Slate's John Dickerson ought to include examples next time

It just helps.

The writer's most recent piece revolves around the idea that people online were way too mean and too judgmental toward Mark Sanford as the Republican governor announced his recent extra-marital affair.

Wrote Dickerson:

In the e-mails and Twitter entries and blog posts I read in the aftermath, Sanford's human ruin was greeted with what felt like antiseptic glee. The pain he's caused, the hypocrisies he's engaged in, seemed like license to deny him any humanity at all.

The weird part was that Dickerson never bothered to, y'know, quote any emails, Twitter entries or blog posts to back up his claim that people were reacting to the Sanford news with disturbing delight.

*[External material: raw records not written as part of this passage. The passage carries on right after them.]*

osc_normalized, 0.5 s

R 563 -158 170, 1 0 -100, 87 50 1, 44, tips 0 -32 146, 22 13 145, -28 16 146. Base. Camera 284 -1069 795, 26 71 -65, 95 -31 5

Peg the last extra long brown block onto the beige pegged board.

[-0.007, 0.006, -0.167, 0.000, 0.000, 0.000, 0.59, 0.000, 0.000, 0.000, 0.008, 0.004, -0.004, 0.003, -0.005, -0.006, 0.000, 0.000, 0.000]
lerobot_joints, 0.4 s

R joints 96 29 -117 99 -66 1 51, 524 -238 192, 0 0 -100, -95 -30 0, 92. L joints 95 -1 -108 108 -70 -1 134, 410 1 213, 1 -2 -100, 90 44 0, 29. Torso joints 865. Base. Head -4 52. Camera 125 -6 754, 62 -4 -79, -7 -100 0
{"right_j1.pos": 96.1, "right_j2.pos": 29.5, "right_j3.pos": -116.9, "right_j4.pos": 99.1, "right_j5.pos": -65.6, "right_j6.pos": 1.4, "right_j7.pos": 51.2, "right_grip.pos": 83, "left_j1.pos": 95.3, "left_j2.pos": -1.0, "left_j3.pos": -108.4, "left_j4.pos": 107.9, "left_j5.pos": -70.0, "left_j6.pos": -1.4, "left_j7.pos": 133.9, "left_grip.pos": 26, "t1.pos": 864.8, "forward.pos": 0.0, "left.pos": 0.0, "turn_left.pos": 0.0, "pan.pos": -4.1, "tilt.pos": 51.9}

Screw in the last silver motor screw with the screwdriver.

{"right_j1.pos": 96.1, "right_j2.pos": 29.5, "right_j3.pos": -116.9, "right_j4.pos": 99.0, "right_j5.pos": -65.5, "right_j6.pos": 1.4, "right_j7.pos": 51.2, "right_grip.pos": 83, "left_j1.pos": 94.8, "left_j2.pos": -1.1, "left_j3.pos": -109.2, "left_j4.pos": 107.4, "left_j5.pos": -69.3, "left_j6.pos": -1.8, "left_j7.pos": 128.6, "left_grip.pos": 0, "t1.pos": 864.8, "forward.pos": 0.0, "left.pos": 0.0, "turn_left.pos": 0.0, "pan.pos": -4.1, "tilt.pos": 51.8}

Actually, that's not true. Dickerson did quote a single, anonymous email:

"[I]s there any Republican not sleeping around?"

And from that mundane observation he devoted an entire column to the idea that people were taking a “strange, heartless glee” in Sanford's woes? Seems like pretty thin evidence.

Dickerson never quite comes out and says it directly but the between-the-lines implication seems to be that those angry, heartless (liberal) bloggers flew off the handle and unfairly unloaded on Sanford. Problem is, Dickerson offered up zero proof to support the claim.